I once got to meet the Jobs The Inspiring, as it turns out.  I was at a Whole Foods in Palo Alto, California, and Jobs was actually ahead of me in line, buying eggs of all mundane things.  Honest, I could not make this up if I tried.  Dressed in his trademark jeans and snug black tee, the clerk about had a heart attack and promptly dropped his eggs, spattering yoke all over the place.  He smiled at me apologetically and I offered to hold his place in line.  He literally ran to the back of the store to get more eggs, bought them, thanked me and left while the entire store held it’s collective breath at the site of such down-to-earth, genius-in-the-flesh who was, from what I could tell, simply doing a domestic errand. 

Yes, genius buys eggs.  Jobs The Inspiring. This was before either of us fought cancer and I confess I was charmed and a bit more than star struck though we shared but a baker’s dozen in words. 

I have followed Jobs since and not because he’s such a compelling figure in business and has personally changed the very landscape of high tech and how we entertain ourselves which he certainly has.  I follow and keep mental track of him because he’s a cancer survivor and I am simply rooting for the guy.  Yes, yes, he probably got a coveted place at the top of an organ transplant list because of his wealth, celebrity and talent but sometimes, that’s a good thing.  The world needs a few more Steven Jobs to spread their brilliance around while the Casey Anthonies of the world should just crawl back into a hole of filth, pain, obscurity and misery.  Sometimes, there is just no justice, but recall readers, that OJ got his in the end so there is always hope I suppose.
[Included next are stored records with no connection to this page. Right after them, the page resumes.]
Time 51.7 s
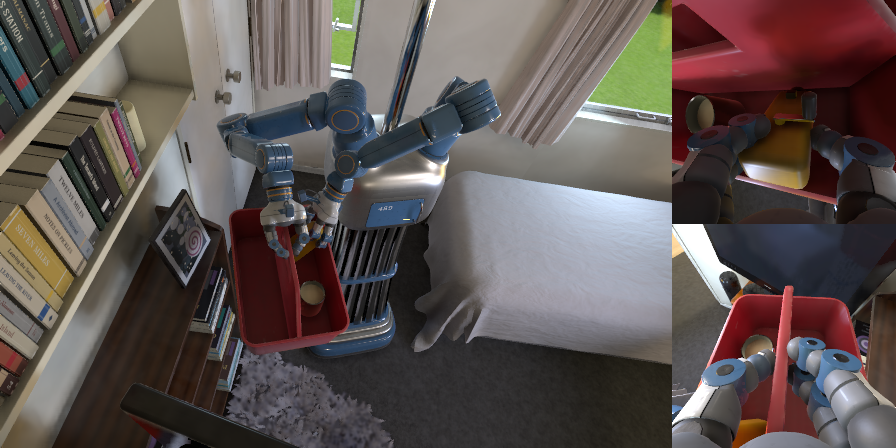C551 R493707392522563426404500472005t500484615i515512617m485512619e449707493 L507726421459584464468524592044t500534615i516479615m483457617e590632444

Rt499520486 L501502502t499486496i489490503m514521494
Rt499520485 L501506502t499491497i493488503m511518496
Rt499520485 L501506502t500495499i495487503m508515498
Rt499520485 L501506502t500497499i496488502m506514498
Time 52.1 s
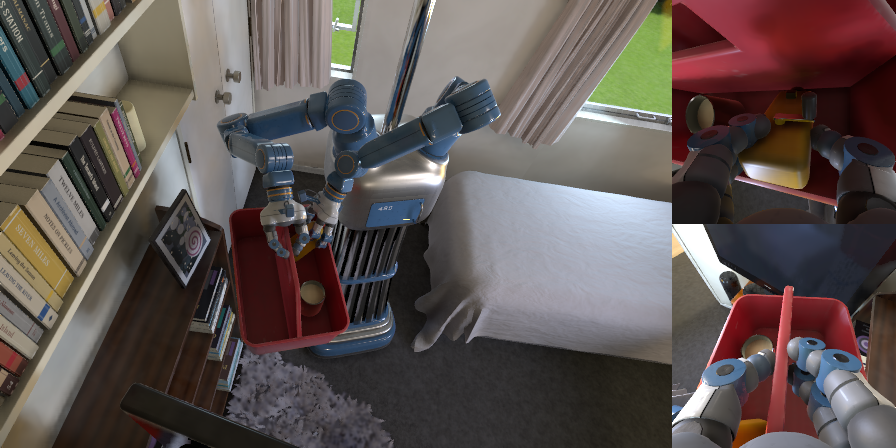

So, Jobs sticking around, even on medical leave, is a very hopeful thing, in spite of the incessant slobbering and fawning of so many in the media.  I like to see somebody so deserving beat the odds, each and every time.  Betty Ford did, she beat cancer and lived to the ripe old age of 92, not bad for someone who also fought addiction demons.  And I thought I got screwed when I was diagnosed with cancer.  I have only to remember the wit and strength of one Betty Ford to realize that fate could have dealt me a far worse hand.  I may still have to wrap my torso like an 11th century Chinese concubine but there are far worst things I could be saddled with.

And not missing the people who have worked with would be one of those things.  So, while I miss all those guys, I’m content knowing that I am better for having known them all, each and every one of them.  I hope Jobs feels the same about at least some of the people he’s worked with over the years.  If so, he should count himself blessed, a word I don’t often use.  Though I’m betting AC The Brit counts himself pretty blessed now that RL is no longer mucking with his travel arrangements.